司水菫 五(後編)

『“天慶元年、朱雀うへの御世に京におびたたしくおほなゐることありき。雲居くもゐの内膳司崩じ、堂塔、仏像もつひゆることはなはだし。”



天慶てんぎょう元年、朱雀天皇の御代に京で大地震があった。宮中の内膳司ないぜんしは崩れ、堂塔、仏像も多く崩壊した。民家もことごとく倒壊し多数の死者が出たという。同年に洪水も起こり、これが追い討ちの大打撃となる。民の苦しみは大きかった。


伝承によると、大洪水を鎮めたのは司水のむすめのひとりであった。司水の女たちはみな容姿が美しく清らかで、それも手伝い民は彼女を崇めるようになった。彼女だけではなく、司水一族の女人は大小の差はあれど水の扱いに長けていた。ただ、その傾向の強い者ほど心身は虚弱であったという。


司水家は自分自身に能力がある訳ではなかったというのは前述の通りである。水の扱いに長けている、いわば“水に親和しやすい体質”であったと言われている。本来、水の能力は強大なものであるが、普通の人間はそれを最大限に引き出せる親和性がない。それで、民にはあたかも司水一族が特殊な力を持つ能力者に思えたのだろう。

稀に、司水家には水由来の浄化能力の非常に優れた者が出ることもあり、その者は特に「使役しえき」と呼ばれ敬われていた。大洪水を鎮めたむすめも使役であったと思われる──。』






読み込めば読み込むほどに謎を呼ぶ書き方は、まるで森沢のおばさまそのものだった。あれから私は図書室に一週間以上通っている。

自分のルーツを知ることは、興味深くもあり、不安でもあった。なぜなら、私たち姉妹は現在進行形でこの血ゆえの運命を辿っているように思えて仕方がなかったからだ。
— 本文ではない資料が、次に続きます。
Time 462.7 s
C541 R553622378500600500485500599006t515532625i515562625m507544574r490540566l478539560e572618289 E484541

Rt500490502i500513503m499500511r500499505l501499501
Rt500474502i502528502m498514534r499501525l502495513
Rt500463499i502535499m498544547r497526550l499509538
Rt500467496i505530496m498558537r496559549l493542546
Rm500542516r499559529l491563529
智世子お姉さんと共に幾つもの資料を突き合わせて集めた情報から分かったことがある。

これほど大昔から名のある家系ではあったが、当の司水家は人々の中で目立ち注目されることを望んではいないようだった。そのためか功績の語り伝えは控えめで、やがて忘れ去られ、後世の子孫は民の中に散り散りに紛れてしまった。司水家からさまざまな分家が派生し、司水家を司水家たらしめる特殊な血も薄くなった。なにより「司水」と名指しで伝わっている言い伝えはすべて口頭伝承で、文献にあるのはその存在を仄めかす程度の、曖昧なものばかりらしい。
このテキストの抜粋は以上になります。